Newsgroups: comp.parallel.pvm
From: Clark Dorman <clark@s3i.com>
Subject: Re: Host load on PVM
Organization: PSINet
Date: 30 Jul 1998 12:05:07 -0400
Message-ID: <dogu78guk.fsf@elmo.s3i.com>


shgs@my-dejanews.com writes:
> 
>   I'm a PVM 3.3.11 user on a network with the following architectures: SUN4,
> SUN4SOL2, RS6K, SGI, and SGI64. I would like to develop a task scheduling
> algorithm based not only on the distribution of my own PVM tasks but also on
> the real machine load on the hosts. I am thinking of using the output of the
> "uptime" command on the hosts since I didn't find any PVM function for
> finding this kind of data.
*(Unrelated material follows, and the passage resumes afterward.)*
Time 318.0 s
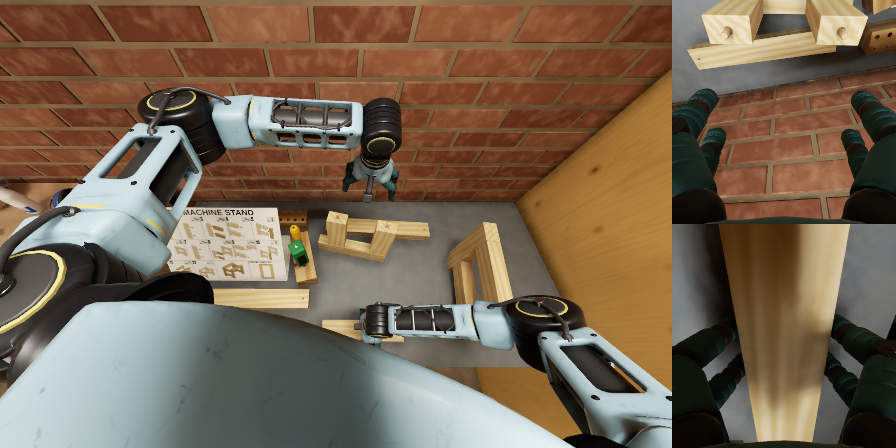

Am I mistaken or I have to develop special slaves
> to get the load info from my hosts?

Sort of.  Below are my thoughts, although I'm no expert.

There are a couple of ways to get the information.  The way
that I do it is as follows:

	o  Main program adds all the machines to pvm
	o  main program starts a slave on each machine
	o  each slave figures out what the load is on their own machine
	o  each slave sends the information to the main program (parent)
           every 30 seconds or so. 
	o  main program receives information, which tells it two
	   things:  
		1)  that the machine is there and part of pvm
		2)  what the load is.

Another option is to have the main program check the loads itself, but
then you still have to check that the machine is up and part of pvm.
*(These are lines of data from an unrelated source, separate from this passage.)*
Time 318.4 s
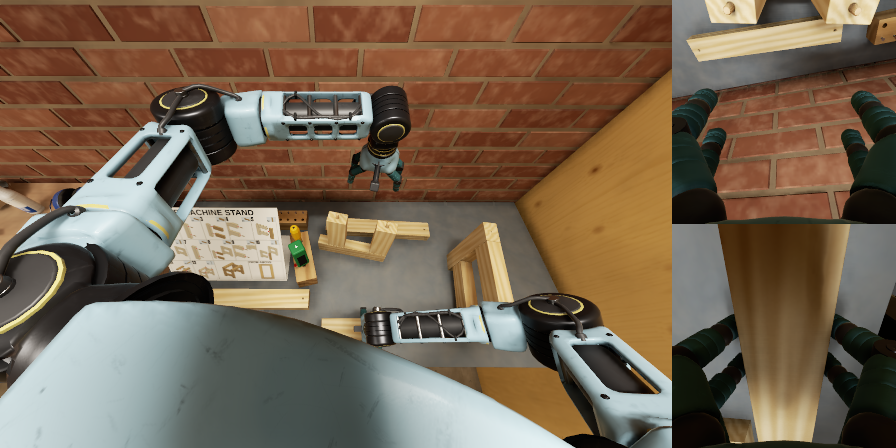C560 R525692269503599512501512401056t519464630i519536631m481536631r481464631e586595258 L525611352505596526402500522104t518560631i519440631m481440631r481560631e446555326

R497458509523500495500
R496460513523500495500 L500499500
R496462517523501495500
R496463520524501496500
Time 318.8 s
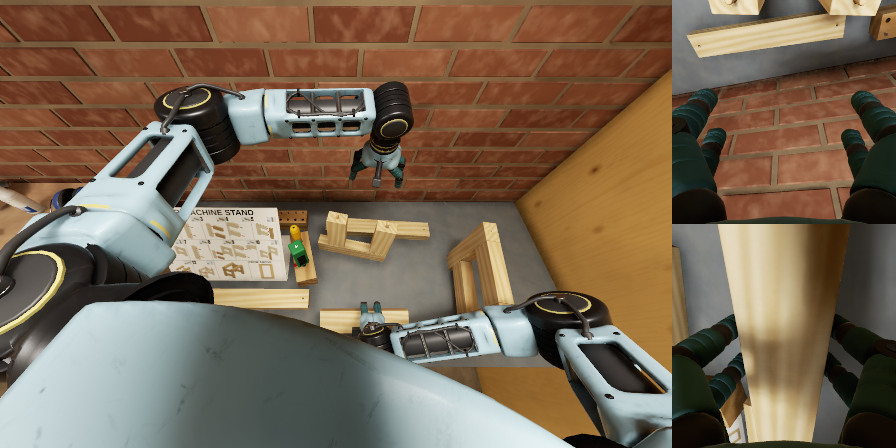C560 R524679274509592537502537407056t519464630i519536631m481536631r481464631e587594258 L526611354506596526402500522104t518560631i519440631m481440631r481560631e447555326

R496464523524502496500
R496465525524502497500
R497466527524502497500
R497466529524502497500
How to get the load?  That's where it gets a little tricky.  'uptime'
is one of a variety of programs that gets system information.  I
usually use 'rup' which checks multiple machines on the network, or
you can just do a 'rup machinename'.  

However, you don't really want to have to do a system call and then
parse the output, especially since it might be different on different
machines.  What you (probably) want is a subroutine call, and thats
why you probably want rstat, which is part of the remote procedure
call library.  Take a while and read 'man rstat' and 'man rpc'.  If
you go with a system like the above, then actually each slave (on
remote machines) is doing an rpc on their own machine, but that's ok.
As it turns out, the calls are a little different on different
machines as well, but it seems to work.  Below is a little program
that I wrote that uses rpcsvc to determine the load.  Compile it with
'gcc test_rstat.c -lrpcsvc'

An additional problem that you are going to have is that 'load' does
not measure how busy the cpu is right now; uptime and rup give
averages over 1, 5, and 10 minutes.  So, a problem that I have had is
that my slave sends over the information, I start a process, and the
next time that the slave sends over information (5 seconds later) it
does not show the cpu as being very busy.  I have build in delays
between starting processes on the same computer.  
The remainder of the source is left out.